Review of Cooper, H. & Hedges, L.V. (Eds.)
The handbook of research synthesis.
Contemporary Psychology, 40
(8), 736-738.

Gene V Glass

Harris Cooper and Larry V. Hedges (Eds.) The handbook of research synthesis. New York: Russell Sage Foundation, 1994. 573 pp. ISBN 0-87154-226-9. $49.95

The Handbook of research synthesis is the third volume of a coordinated publication program on meta-analysis sponsored by the Russell Sage Foundation. Starting in 1987 under the direction of a Research Synthesis Committee (Harris Cooper, Thomas Cook, David Cordray, Heidi Hartmann, Larry Hedges, Richard Light, Thomas Louis and Frederick Mosteller), the project has previously produced The future of meta-analysis (Wachter and Straf, 1990) and Meta-analysis for explanation (Cook et al., 1992). The Handbook is by far the largest and most comprehensive publication of this project.

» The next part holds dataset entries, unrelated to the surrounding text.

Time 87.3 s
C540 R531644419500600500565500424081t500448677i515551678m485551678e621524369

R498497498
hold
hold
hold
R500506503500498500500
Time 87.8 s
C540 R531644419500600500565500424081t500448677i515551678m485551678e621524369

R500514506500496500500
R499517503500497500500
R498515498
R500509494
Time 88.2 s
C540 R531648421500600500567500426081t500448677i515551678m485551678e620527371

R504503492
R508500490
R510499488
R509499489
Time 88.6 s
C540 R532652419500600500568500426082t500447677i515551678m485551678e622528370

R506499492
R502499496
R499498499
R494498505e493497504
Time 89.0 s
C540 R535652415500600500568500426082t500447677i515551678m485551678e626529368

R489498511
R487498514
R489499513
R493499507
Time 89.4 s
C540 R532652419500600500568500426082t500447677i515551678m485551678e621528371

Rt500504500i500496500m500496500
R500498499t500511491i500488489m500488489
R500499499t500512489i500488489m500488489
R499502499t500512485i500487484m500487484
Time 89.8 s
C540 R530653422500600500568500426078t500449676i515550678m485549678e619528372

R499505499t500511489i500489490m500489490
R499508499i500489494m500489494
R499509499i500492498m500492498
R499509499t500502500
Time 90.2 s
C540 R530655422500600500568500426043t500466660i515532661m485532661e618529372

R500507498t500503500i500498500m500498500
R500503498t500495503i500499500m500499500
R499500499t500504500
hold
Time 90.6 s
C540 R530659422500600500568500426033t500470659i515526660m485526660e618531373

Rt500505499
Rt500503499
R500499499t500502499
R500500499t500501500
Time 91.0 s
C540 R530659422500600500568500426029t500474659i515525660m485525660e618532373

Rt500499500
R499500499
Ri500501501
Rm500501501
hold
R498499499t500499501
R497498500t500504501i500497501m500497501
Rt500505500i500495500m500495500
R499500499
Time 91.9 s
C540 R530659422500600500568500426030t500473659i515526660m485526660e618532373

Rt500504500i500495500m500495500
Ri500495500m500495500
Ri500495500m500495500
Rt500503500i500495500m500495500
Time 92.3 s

It means to be the "definitive vade mecum for behavioral and medical scientists intent on applying the synthesis craft."(p. 7) At nearly 600 hundred pages and three pounds, researchers will have to leave their laptops behind. Although the editors and many of the chapter authors eschew the term "meta-analysis" in favor of the broader "research synthesis," potential readers should understand that the former (statistical analysis of summary statistics from published reports) is the subject of the Handbook and not the more general concerns of theory commensurability or the planning of coordinated investigations suggested by the latter.

The organization of the Handbook follows the common logic of producing a meta-analysis: formulate the question, search the literature, code the information, analyze it, write a report. Some of the chapters are unremarkable, since much of the craft of doing research is routine; this only speaks to the completeness of the work. Chapter 6, "Research Registers" by Kay Dickersin, points to new possibilities. Medicine has databases of prospective, on-going and completed studies; Dickersin identifies 26 of them. Expand them slightly to include the actual data from clinical trials and other forms of study and many of the more vexing problems of meta-analysis (which arise from the telescoping of primary data into summary statistics--and the discarding of the former) will be solved. It is past time when behavioral research, both on-going and completed, is catalogued and archived. Telecommunications has driven the costs of information storage and retrieval to near zero. Who will create the Internet Behavioral Research Archives?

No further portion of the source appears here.